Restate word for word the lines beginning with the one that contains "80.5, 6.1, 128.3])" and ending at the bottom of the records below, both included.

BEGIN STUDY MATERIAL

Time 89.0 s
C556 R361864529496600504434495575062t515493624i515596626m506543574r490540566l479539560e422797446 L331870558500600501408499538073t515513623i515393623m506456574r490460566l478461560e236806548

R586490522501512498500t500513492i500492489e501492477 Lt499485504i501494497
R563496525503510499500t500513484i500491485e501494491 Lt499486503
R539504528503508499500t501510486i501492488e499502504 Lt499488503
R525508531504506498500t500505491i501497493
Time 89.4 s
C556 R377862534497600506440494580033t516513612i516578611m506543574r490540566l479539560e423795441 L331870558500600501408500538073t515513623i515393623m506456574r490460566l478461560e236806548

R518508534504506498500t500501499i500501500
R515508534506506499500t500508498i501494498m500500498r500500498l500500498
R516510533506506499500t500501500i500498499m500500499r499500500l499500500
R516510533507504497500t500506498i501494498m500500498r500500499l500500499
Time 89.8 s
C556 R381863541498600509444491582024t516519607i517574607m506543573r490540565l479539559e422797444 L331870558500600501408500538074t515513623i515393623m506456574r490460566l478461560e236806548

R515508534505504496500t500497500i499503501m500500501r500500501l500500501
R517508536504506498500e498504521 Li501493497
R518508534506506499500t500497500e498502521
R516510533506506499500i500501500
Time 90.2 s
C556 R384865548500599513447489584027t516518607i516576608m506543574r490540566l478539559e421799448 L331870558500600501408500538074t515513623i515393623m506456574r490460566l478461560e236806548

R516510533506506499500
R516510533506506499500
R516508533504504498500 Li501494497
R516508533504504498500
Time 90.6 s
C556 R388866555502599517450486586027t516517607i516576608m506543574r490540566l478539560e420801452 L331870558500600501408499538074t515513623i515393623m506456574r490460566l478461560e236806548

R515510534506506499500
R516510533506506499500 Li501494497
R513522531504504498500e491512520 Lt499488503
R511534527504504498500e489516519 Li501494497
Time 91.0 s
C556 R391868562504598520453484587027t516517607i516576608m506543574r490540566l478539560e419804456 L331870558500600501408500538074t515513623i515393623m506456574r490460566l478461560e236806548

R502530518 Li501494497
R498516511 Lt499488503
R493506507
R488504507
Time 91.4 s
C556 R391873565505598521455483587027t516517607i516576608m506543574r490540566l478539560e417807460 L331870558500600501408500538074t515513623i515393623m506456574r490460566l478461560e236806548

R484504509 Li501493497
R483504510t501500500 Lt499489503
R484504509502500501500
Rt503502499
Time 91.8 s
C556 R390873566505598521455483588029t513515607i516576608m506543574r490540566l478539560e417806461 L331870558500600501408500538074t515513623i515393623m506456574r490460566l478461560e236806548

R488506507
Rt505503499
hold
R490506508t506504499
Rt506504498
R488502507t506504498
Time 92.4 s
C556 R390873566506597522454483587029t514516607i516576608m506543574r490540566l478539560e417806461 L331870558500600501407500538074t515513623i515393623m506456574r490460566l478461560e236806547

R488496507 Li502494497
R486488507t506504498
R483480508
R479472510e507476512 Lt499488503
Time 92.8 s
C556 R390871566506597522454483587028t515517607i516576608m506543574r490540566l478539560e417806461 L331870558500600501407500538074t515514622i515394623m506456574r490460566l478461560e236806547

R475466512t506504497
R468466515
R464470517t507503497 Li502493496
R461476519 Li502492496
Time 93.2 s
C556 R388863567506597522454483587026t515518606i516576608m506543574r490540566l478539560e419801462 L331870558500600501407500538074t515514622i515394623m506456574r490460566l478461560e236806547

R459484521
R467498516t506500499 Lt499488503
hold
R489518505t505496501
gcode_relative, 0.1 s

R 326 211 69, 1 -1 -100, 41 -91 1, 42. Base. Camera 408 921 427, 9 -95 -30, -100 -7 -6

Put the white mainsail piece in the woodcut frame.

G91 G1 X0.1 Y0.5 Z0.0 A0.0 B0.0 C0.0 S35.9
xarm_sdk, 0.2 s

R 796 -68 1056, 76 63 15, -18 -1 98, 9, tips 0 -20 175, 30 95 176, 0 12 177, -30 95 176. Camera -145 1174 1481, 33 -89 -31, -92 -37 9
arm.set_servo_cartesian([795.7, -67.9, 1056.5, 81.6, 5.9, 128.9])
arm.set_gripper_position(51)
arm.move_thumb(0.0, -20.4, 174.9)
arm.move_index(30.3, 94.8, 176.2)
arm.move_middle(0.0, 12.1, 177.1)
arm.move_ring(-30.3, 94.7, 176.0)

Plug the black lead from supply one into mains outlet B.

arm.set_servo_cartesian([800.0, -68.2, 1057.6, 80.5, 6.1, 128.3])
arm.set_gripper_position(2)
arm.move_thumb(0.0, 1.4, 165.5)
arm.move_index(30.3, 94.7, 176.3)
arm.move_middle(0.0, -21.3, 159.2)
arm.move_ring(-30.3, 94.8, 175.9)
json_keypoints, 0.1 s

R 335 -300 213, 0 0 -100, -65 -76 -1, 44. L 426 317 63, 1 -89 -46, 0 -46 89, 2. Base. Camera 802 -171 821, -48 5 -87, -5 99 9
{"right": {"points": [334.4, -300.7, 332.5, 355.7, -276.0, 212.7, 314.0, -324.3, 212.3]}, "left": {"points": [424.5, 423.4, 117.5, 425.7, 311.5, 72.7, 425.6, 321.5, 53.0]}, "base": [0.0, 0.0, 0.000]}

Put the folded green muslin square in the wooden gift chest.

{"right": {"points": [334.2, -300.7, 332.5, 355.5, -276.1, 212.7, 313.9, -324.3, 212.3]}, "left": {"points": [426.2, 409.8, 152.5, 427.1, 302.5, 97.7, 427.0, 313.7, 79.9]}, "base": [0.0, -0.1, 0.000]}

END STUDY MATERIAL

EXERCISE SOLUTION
arm.set_servo_cartesian([800.0, -68.2, 1057.6, 80.5, 6.1, 128.3])
arm.set_gripper_position(2)
arm.move_thumb(0.0, 1.4, 165.5)
arm.move_index(30.3, 94.7, 176.3)
arm.move_middle(0.0, -21.3, 159.2)
arm.move_ring(-30.3, 94.8, 175.9)
json_keypoints, 0.1 s

R 335 -300 213, 0 0 -100, -65 -76 -1, 44. L 426 317 63, 1 -89 -46, 0 -46 89, 2. Base. Camera 802 -171 821, -48 5 -87, -5 99 9
{"right": {"points": [334.4, -300.7, 332.5, 355.7, -276.0, 212.7, 314.0, -324.3, 212.3]}, "left": {"points": [424.5, 423.4, 117.5, 425.7, 311.5, 72.7, 425.6, 321.5, 53.0]}, "base": [0.0, 0.0, 0.000]}

Put the folded green muslin square in the wooden gift chest.

{"right": {"points": [334.2, -300.7, 332.5, 355.5, -276.1, 212.7, 313.9, -324.3, 212.3]}, "left": {"points": [426.2, 409.8, 152.5, 427.1, 302.5, 97.7, 427.0, 313.7, 79.9]}, "base": [0.0, -0.1, 0.000]}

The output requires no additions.